Egli continua ricordando alla Delegazione provinciale che metà degli oneri aggiuntivi cadono per diretta conseguenza sui coltivatori delle terre in affitto, “creando un malcontento che ogni prudenza suggerisce di evitare”.
Da queste frasi sembra di capire che al conte Borromeo, più che la chiesa in se stessa, interessi spendere il meno possibile e impedire al duca Scotti la realizzazione di un’opera, l’allungamento della piazza, che sancirebbe la sua supremazia sul territorio di Oreno. Opera questa, che il duca Tommaso realizzerebbe a spese di tutti gli estimati.
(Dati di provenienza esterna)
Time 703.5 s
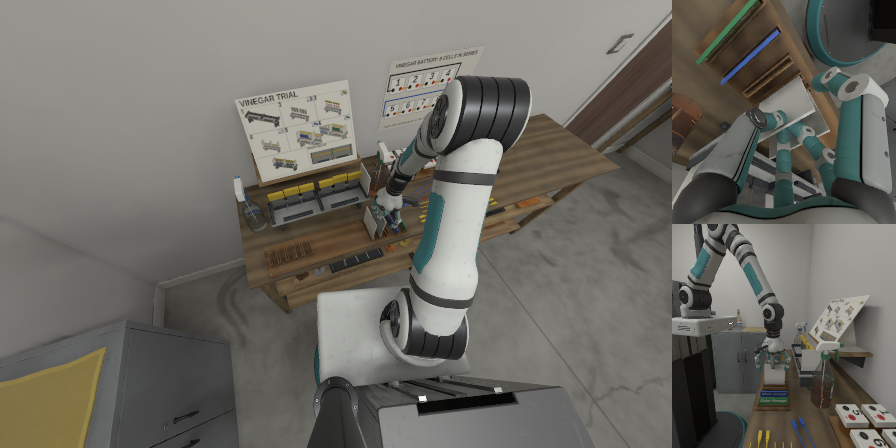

Da quanto si ha modo di capire dai pochi documenti relativi agli ultimi mesi del 1853 e ai primi del 1854, il reclamo del conte Borromeo non trova esito e, da una lettera dell’8 gennaio 1854, scritta dall’ingegner Mozzoni al parroco, deduciamo che non solo si prosegue col progetto della nuova chiesa, ma che i lavori di realizzazione sono già a buon punto.

Una delibera del 10 luglio 1854 riporta un importante intervento del duca Scotti il quale “per l’interesse del Comune rinuncia alla condizione che originariamente aveva imposta nella sua offerta dell’acquisto a prezzo di stima dell’area in cui insiste l’attuale fabbricato della chiesa e casa parrocchiale. Il Convocato degli Estimati in vista di questa generosa rinuncia, si obbliga di mantenere in perpetuo ad uso pubblico, sgombra di qualsiasi fabbricato e piantagione, l’area che verrà disponibile ultimata la fabbrica”.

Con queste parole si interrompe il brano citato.